Targa Resources surges on record EBITDA, 25% dividend hike
Midstream operator raised 2026 guidance despite revenue miss, plans $4.5B in expansion projects
Targa Resources shares rose sharply in Thursday trading after the midstream energy operator reported record earnings and announced a significant dividend increase, signaling confidence in its expanding Permian Basin infrastructure despite missing revenue expectations.
The Houston-based company reported fourth-quarter adjusted EBITDA of $1.341 billion, a 20% increase from the same period last year, while full-year 2025 adjusted EBITDA reached a record $4.96 billion, also up 20% year-over-year. Net income for the quarter surged 55% to $545 million.
Revenue of $4.06 billion fell 12.9% short of analyst expectations of $4.66 billion, but the stronger-than-expected profitability metrics overshadowed the top-line shortfall. The stock was trading 1.5% higher at $227.62 in afternoon trading, having reached a new 52-week high of $229.88 earlier in the session.
The company raised its 2026 adjusted EBITDA guidance to $5.4 billion to $5.6 billion, representing 11% growth at the midpoint compared to 2025. Additionally, Targa announced plans to recommend a 25% increase in its annual dividend to $5.00 per share, or $1.25 quarterly, effective for the first quarter of 2026.
"We are very pleased with our strong operational and financial performance in 2025, which generated record adjusted EBITDA and significant free cash flow," said Matt Meloy, Targa's chief executive officer, in the earnings statement. "The positive momentum across our business continues, driven by the strength of our Permian position."

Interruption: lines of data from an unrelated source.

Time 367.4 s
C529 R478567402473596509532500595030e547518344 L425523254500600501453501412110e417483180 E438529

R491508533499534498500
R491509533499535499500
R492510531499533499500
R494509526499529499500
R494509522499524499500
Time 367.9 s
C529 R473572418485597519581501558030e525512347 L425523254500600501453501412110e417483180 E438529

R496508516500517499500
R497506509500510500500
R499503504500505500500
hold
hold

Targa outlined ambitious expansion plans for 2026, including estimated net growth capital expenditures of approximately $4.5 billion. The investments will fund six new natural gas liquid processing plants in the Permian Basin, three new fractionators at its Mont Belvieu complex, and the Speedway NGL Pipeline. The company also announced a new 150,000 barrel-per-day fractionator, Train 13, scheduled to begin operations in the first quarter of 2028.

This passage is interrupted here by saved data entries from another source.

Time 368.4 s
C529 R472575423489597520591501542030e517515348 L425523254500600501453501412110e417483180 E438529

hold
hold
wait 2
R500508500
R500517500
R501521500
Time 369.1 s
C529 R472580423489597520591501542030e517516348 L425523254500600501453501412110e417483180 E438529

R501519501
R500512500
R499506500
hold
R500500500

Analysts have grown increasingly bullish on the stock ahead of earnings. Morgan Stanley raised its price target to $266 from $264 on January 28, maintaining an "overweight" rating, while Scotiabank reiterated an "outperform" rating with a $224 price target on January 16.

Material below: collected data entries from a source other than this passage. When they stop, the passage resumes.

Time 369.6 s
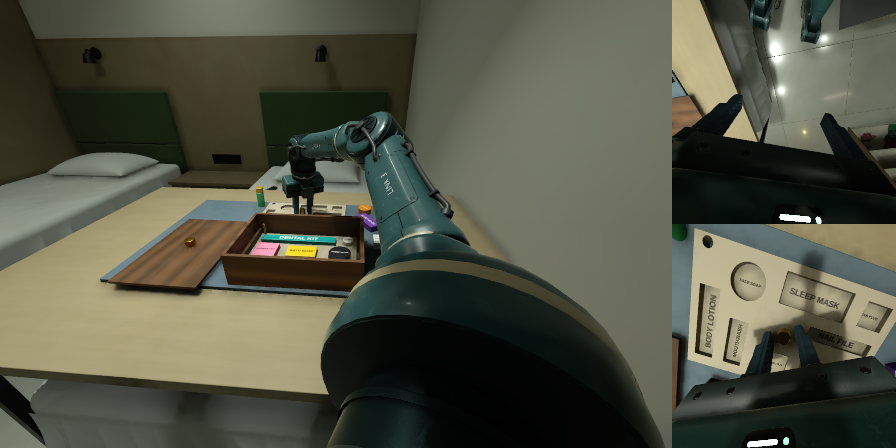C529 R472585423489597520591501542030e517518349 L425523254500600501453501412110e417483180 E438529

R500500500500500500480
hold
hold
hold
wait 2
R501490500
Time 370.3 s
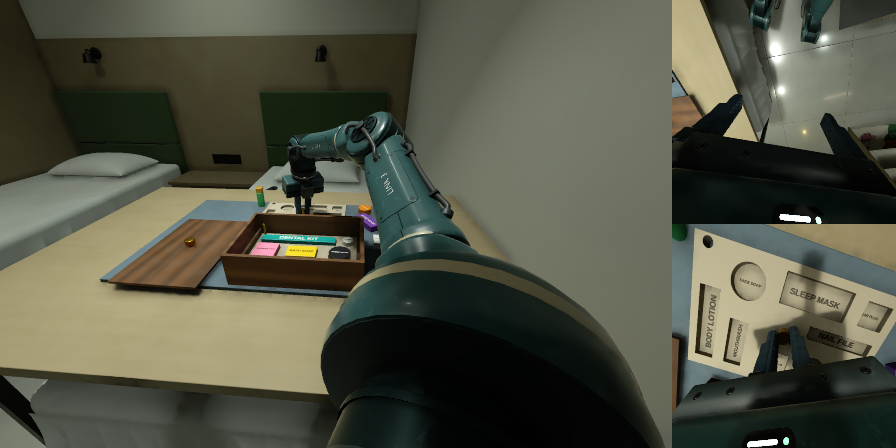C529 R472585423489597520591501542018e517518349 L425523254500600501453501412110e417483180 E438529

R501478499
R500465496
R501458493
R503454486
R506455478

The dividend increase marks the latest step in Targa's shareholder return strategy, which has seen the company progressively boost payouts as its fee-based revenue stream has expanded. More than 90% of the company's revenue is now fee-based, providing stability amid commodity price volatility.
Looking ahead, the company expects to complete major downstream capital projects in the second half of 2027, which Meloy said will "provide significant operating leverage and drive Targa's next transformation towards growing and durable free cash flow."
The upcoming Yeti II processing plant in the Permian Delaware Basin, expected to commence operations in the fourth quarter of 2027, represents another key growth catalyst. Combined with the expanded Mont Belvieu fractionation capacity, these projects should position Targa to capitalize on continued production growth in America's most prolific oil and gas field.